Nothing
#' Sparse PCA Signal Extraction
#'
#' `step_pca_sparse()` creates a *specification* of a recipe step that will
#' convert numeric data into one or more principal components that can have some
#' zero coefficients.
#'
#' @inheritParams step_lencode_bayes
#' @inheritParams recipes::step_pca
#' @inherit step_lencode_bayes return
#' @param ... One or more selector functions to choose which variables will be
#' used to compute the components. See [selections()] for more details. For
#' the `tidy` method, these are not currently used.
#' @param role For model terms created by this step, what analysis role should
#' they be assigned? By default, the function assumes that the new principal
#' component columns created by the original variables will be used as
#' predictors in a model.
#' @param predictor_prop The maximum number of original predictors that can have
#' non-zero coefficients for each PCA component (via regularization).

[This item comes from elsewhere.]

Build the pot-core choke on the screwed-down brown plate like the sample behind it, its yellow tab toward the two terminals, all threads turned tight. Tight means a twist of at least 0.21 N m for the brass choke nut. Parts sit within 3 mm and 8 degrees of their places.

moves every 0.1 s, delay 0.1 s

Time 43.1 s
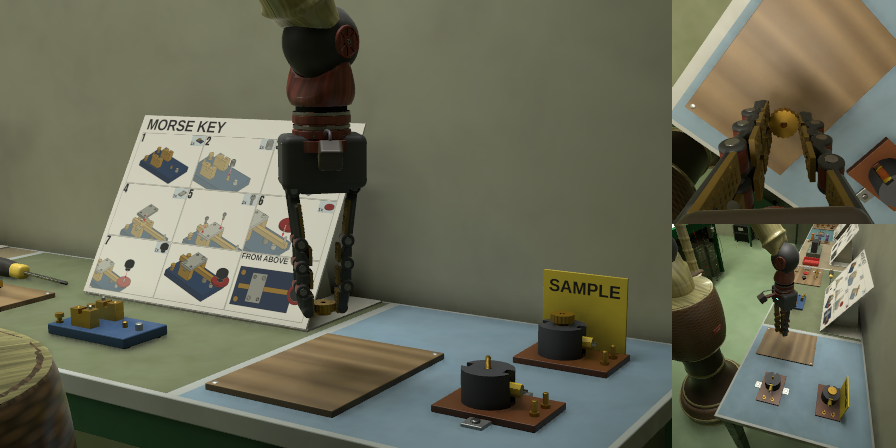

#' @param keep_original_cols A logical to keep the original variables in the
#' output. Defaults to `FALSE`.
#' @param options A list of options to the default method for [irlba::ssvd()].
#' @param res The rotation matrix once this preprocessing step has be trained by
#' [prep()].
#' @param prefix A character string that will be the prefix to the resulting new
#' variables. See notes below.
#' @return An updated version of `recipe` with the new step added to the
#' sequence of existing steps (if any). For the `tidy` method, a tibble with
#' columns `terms` (the selectors or variables selected), `value` (the
#' loading), and `component`.
#' @keywords datagen
#' @concept preprocessing
#' @concept pca
#' @concept projection_methods
#' @details
#'
#' The `irlba` package is required for this step. If it is not installed, the
#' user will be prompted to do so when the step is defined. The [irlba::ssvd()]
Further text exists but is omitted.